But veneers are not impervious to danger, and measures should be taken to protect them.
Be Careful What You Bite Down On
While it can withstand most normal biting forces, porcelain is not shatterproof. You should avoid biting down on anything exceptionally hard, food or otherwise. Avoid candied apples and chewing ice. You should also abstain from habits such as biting your fingernails and nibbling on pens or pencils. And avoid using your teeth as tools at all costs.
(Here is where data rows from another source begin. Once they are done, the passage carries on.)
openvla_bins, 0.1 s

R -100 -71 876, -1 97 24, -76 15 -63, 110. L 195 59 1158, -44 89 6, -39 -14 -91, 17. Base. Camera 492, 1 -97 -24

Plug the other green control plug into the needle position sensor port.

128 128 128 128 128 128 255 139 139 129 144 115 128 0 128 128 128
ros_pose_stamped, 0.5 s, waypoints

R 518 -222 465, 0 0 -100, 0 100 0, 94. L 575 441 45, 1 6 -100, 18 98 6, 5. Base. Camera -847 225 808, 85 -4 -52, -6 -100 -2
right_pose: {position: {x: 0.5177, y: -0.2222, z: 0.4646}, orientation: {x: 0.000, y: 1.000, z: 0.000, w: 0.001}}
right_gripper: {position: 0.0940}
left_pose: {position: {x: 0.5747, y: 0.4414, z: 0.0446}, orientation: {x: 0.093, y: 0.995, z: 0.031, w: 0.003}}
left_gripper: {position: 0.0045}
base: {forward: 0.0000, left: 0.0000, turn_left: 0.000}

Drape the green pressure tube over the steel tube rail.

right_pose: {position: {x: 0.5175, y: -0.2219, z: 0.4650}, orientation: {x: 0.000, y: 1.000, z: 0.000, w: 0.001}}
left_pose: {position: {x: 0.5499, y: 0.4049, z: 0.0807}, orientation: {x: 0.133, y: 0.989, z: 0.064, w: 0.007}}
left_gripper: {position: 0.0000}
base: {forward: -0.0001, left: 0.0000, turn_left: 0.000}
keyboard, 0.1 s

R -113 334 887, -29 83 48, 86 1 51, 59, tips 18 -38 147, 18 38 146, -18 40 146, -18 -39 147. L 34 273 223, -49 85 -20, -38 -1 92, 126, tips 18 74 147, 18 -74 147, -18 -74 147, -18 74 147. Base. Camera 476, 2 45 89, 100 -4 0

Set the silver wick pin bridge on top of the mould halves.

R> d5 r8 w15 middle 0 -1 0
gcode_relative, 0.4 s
Avoid Foods and Drinks that Can Stain
Porcelain is more stain resistant than your natural teeth, but it is not stain-proof. Coffee, tea, red wine, tomato sauce based foods and dark berries can all stain your teeth if you don't rinse your mouth soon enough. Minimize these foods, and when you do partake, be sure to follow them with a glass of water.
Use A Mouth Guard
If you play contact sports, be sure to wear a mouth guard. Or, if you tend to grind or clench your teeth a lot, particularly at night, ask your dentist about a custom fit night guard to protect veneers from damage.
Brush and Floss Regularly
Just because veneers can't experience decay, doesn't mean you don't need to worry about brushing and flossing. Veneers can still collect plaque and harmful oral bacteria that can lead to gum disease and tooth decay on the backs of your teeth that have veneers as well as the rest of the teeth in your mouth.
Gum disease can cause some serious oral health issues and ultimately ends in tooth loss (if not treated). By brushing and flossing regularly, you keep your mouth healthy, which ensures a good, long life for your veneers.
Don't Skip Dental Visits
Along with brushing and flossing, regular dental visits are critical to oral health. Your dentist will help to keep your teeth clean and will perform thorough oral exams, where your veneers will also be checked out. Your dentist will be able to spot problem areas before they become serious and take action.